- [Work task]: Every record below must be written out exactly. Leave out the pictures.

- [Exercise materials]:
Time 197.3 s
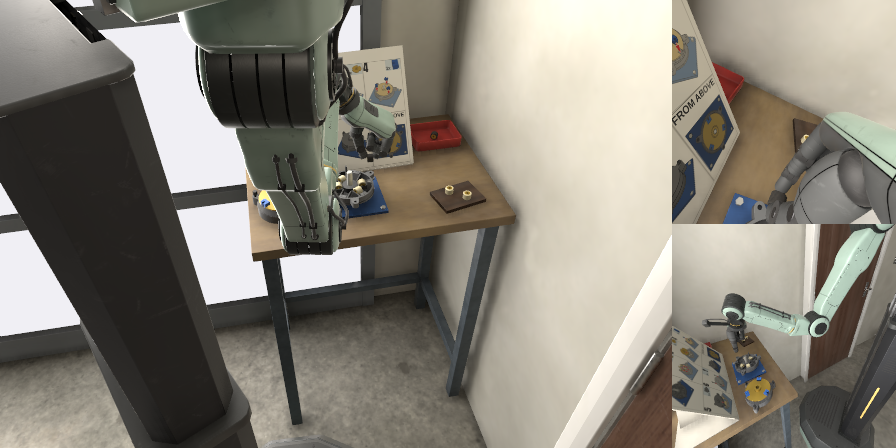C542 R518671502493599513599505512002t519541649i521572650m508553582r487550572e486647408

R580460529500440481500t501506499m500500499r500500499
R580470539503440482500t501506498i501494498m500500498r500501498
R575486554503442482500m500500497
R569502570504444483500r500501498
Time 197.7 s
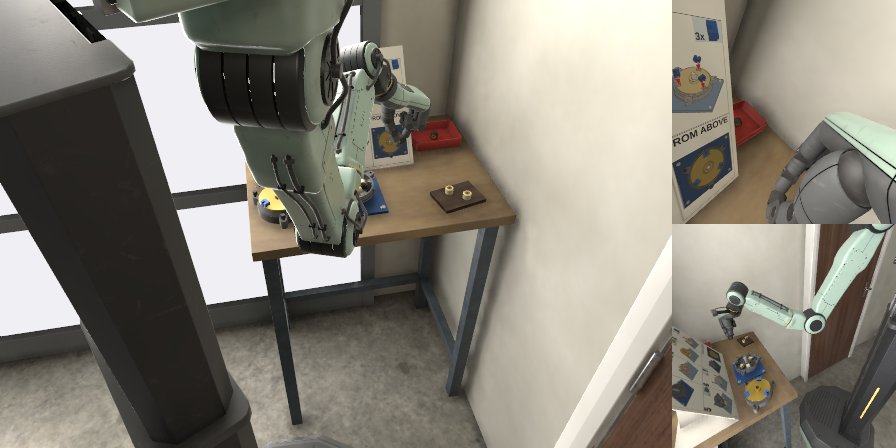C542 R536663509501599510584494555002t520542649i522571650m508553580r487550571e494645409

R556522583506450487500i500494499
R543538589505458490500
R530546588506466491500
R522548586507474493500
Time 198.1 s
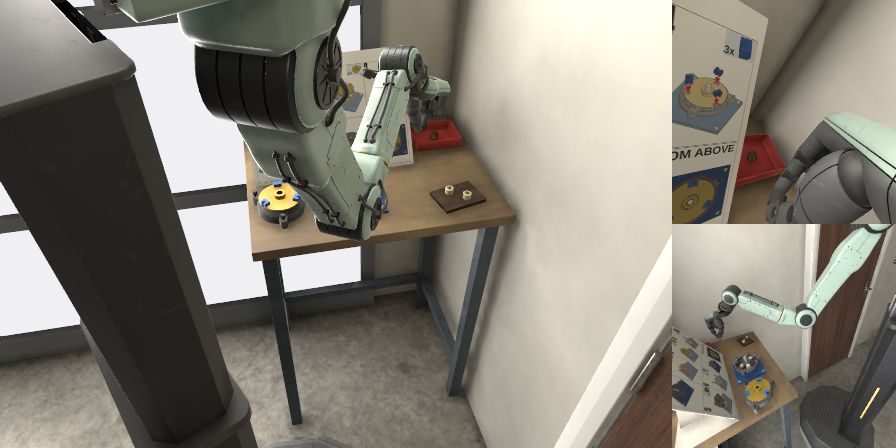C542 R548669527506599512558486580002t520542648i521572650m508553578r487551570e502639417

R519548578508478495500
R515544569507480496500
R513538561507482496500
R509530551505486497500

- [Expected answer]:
Time 197.3 s
C542 R518671502493599513599505512002t519541649i521572650m508553582r487550572e486647408

R580460529500440481500t501506499m500500499r500500499
R580470539503440482500t501506498i501494498m500500498r500501498
R575486554503442482500m500500497
R569502570504444483500r500501498
Time 197.7 s
C542 R536663509501599510584494555002t520542649i522571650m508553580r487550571e494645409

R556522583506450487500i500494499
R543538589505458490500
R530546588506466491500
R522548586507474493500
Time 198.1 s
C542 R548669527506599512558486580002t520542648i521572650m508553578r487551570e502639417

R519548578508478495500
R515544569507480496500
R513538561507482496500
R509530551505486497500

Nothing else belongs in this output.